こんばんわ
コマドリです。
不動産取引において、重要事項説明は買主にとって非常に重要な情報提供の場です。
その中でも「都市計画道路」についての理解は、将来の生活や資産価値に大きな影響を与えるため、特に重要です。
都市計画道路とは、都市計画法に基づいて計画される道路で、都市の発展や交通の円滑化を目的としています。
具体的には、幹線道路や生活道路などが含まれ、地域の発展や交通需要を考慮して計画が立案されます。
都市計画道路が計画されている土地は、将来的に道路用地として収用される可能性があり、土地の利用や建物の建築に制約が生じることがあります。
一方で、道路整備により交通の利便性が向上し、地域の発展が促進されるというメリットもあります。
本記事では、都市計画道路の概要や種類、そして不動産取引における注意点についてわかりやすく解説します。
都市計画道路とは?
まず、都市計画道路について簡単にまとめてみました。
都市計画道路の定義
都市計画決定された道路で、事業化されていないものも含む。
完成後は道路法上の道路として管理される。
都市計画道路の種類
都市計画道路には以下のように種類が分かれています。
自動車専用道路
- 都市高速道路:都市内の高速道路。
- 都市間高速道路:都市間を結ぶ高速道路。
幹線街路
- 主要幹線街路:都市の主要な交通を担う道路。
- 都市幹線街路:都市内の主要な交通を担う道路。
- 補助幹線街路:主要幹線街路を補完する道路。
区画街路
- 住宅地内道路:住宅地内の交通を担う道路。
- 商業地内道路:商業地内の交通を担う道路。
特殊街路
- 歩行者専用道路:歩行者のみが利用できる道路。
- 自転車道:自転車専用の道路。
- 自転車歩行者道:自転車と歩行者が共用する道路。
- モノレール専用道路:モノレールが通行する道路。
- 路面電車専用道路:路面電車が通行する道路。
以上のように、一般的な幅員4mくらいの道路ではなく、幅員が20mも30mもある大きな道路や、特にその機能や利用目的に応じて細かく区分され、特別役割を与えられている道路ともいうことがあります。
建築物の建築に関する規制
都市計画道路の区域内で建築物を建築する場合には自治体の許可が必要になります。
その許可要件は以下のとおりです。
ここが不動産取引の重要事項説明で重要になってきます。
- 許可の要件
1.2階建て以下で地階を有しないこと。
2.主要構造部が木造、鉄骨造、コンクリートブロック造などであること。
3.容易に移転または除却できると認められること。
土地の譲渡に関する規制
同区域内の土地を有償で譲り渡す場合、事前に都道府県知事または市長に届け出が必要になります。

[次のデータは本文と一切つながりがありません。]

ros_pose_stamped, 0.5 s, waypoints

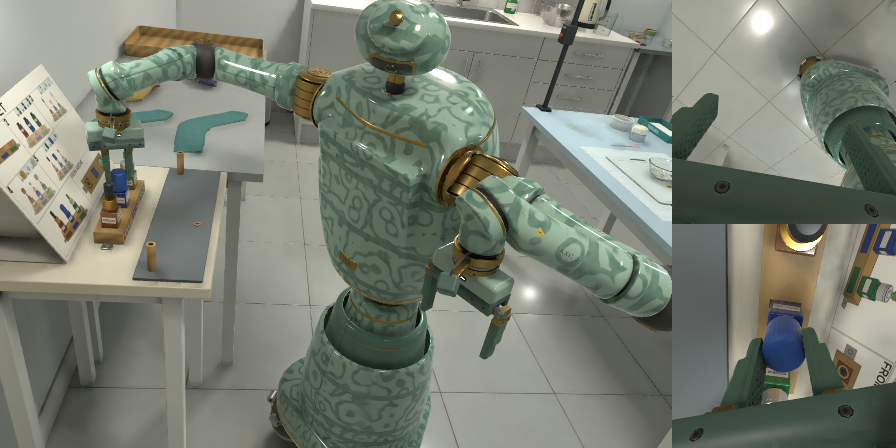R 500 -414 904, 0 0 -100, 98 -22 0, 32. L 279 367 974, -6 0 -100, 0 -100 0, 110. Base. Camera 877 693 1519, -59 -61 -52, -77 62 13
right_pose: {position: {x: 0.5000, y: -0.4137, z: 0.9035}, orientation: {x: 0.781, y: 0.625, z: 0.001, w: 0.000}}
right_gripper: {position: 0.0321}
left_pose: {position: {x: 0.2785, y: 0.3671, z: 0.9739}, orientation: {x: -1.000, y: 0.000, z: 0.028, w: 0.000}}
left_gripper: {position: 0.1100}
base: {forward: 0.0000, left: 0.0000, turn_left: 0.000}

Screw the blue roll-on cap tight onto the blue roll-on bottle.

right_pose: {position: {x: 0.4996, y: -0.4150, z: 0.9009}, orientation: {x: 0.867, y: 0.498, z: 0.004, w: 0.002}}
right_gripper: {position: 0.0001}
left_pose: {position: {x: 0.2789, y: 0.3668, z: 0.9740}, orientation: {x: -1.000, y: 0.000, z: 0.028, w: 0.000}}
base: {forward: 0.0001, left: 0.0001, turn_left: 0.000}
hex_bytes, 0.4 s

また、県等の地方自治体から買い取り希望の申し出があった場合、買い取りの協議に応じる必要がある。
都市計画道路とは実際にどんなものか?
実際に都市計画道路というのは、2つのパターンがあります。
1,新たに道路を整備する場合。
2,現在の道路を拡幅する場合。
以上の2パターンです。
新たに道路を整備する場合は想像しやすいと思いますが、道路拡幅となると以下のようなイメージを持ってもらえればよいと思います。
愛媛県松山市 都市計画道路図面より。
以上の道路のように、もともとある道路から、青い線の道路が引かれている部分が都市計画道路を現しており、正確にはズレがありますが、道路を拡幅するということが見て取れます。
さらには、この都市計画道路というのは、実際には計画だけされて、そのまま計画段階でストップしているものも少なくありません。
しかもさらには、何年も前に計画だけされてそのままになっているところもあります。
これは、インターネットで、「(自治体名)都市計画道路」と調べていただければ、大体出てきますので、気になる方は調べてみてください。
都市計画道路の施行状況について
令和4年3月31日時点での、国土交通省HPによる都市計画道路の施行の現状について確認したところ、
都市計画道路決定済みの道路は、「71,308.09km」で、「47,952.88km」が計画予定道路の整備済となっております。
これらの数字は、平成31年時点では、計画予定道路「72,000.10km」で、整備済みの土地は、「47,098.30km」となっていました。
整備済み土地が4年の間で、854.58km増えていることからも徐々にですが、都市計画道路計画は完了していっているということがわかりますが、全体の進捗率をみると、令和4年3月時点で「67%」になるため、都市計画された計画道路が全て整備完了するまでは長い道のりになりそうですね。
都市計画道路に関する重要事項説明
以上、都市計画道路についてまとめてみましたが、重要事項説明では以下の2点について特に説明が必要になります。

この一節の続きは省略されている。